Li Lu, Lin Lifeng, Cappelleri Joseph C, Chu Haitao, Chen Yong
Center for Health Analytics and Synthesis of Evidence, the Perelman School of Medicine, University of Pennsylvania, PA, USA.
Applied Mathematics and Computational Science, University of Pennsylvania, PA, USA.
medRxiv. 2024 Jul 25:2024.07.25.24310959. doi: 10.1101/2024.07.25.24310959.
Double-zero-event studies (DZS) pose a challenge for accurately estimating the overall treatment effect in meta-analysis. Current approaches, such as continuity correction or omission of DZS, are commonly employed, yet these ad hoc methods can yield biased conclusions. Although the standard bivariate generalized linear mixed model can accommodate DZS, it fails to address the potential systemic differences between DZS and other studies.
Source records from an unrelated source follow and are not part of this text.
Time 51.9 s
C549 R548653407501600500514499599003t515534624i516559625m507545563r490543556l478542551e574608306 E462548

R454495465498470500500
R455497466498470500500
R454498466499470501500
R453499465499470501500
In this paper, we propose a zero-inflated bivariate generalized linear mixed model (ZIBGLMM) to tackle this issue. This two-component finite mixture model includes zero-inflation for a subpopulation with negligible or extremely low risk. We develop both frequentist and Bayesian versions of ZIBGLMM and examine its performance in estimating risk ratios (RRs) against the bivariate generalized linear mixed model and conventional two-stage meta-analysis that excludes DZS. Through extensive simulation studies and real-world meta-analysis case studies, we demonstrate that ZIBGLMM outperforms the bivariate generalized linear mixed model and conventional two-stage meta-analysis that excludes DZS in estimating the true effect size with substantially less bias and comparable coverage probability.
双零事件研究(DZS)在荟萃分析中准确估计总体治疗效果方面构成了挑战。当前的方法,如连续性校正或排除DZS,被普遍采用,但这些临时方法可能会得出有偏差的结论。尽管标准的双变量广义线性混合模型可以处理DZS,但它未能解决DZS与其他研究之间潜在的系统性差异。在本文中,我们提出了一种零膨胀双变量广义线性混合模型(ZIBGLMM)来解决这个问题。这个两成分有限混合模型包括对风险可忽略不计或极低的亚群体的零膨胀。我们开发了ZIBGLMM的频率主义和贝叶斯版本,并将其在估计风险比(RRs)方面的性能与双变量广义线性混合模型以及排除DZS的传统两阶段荟萃分析进行了比较。通过广泛的模拟研究和实际荟萃分析案例研究,我们证明,在估计真实效应大小方面,ZIBGLMM比双变量广义线性混合模型和排除DZS的传统两阶段荟萃分析表现更好,偏差显著更小,覆盖概率相当。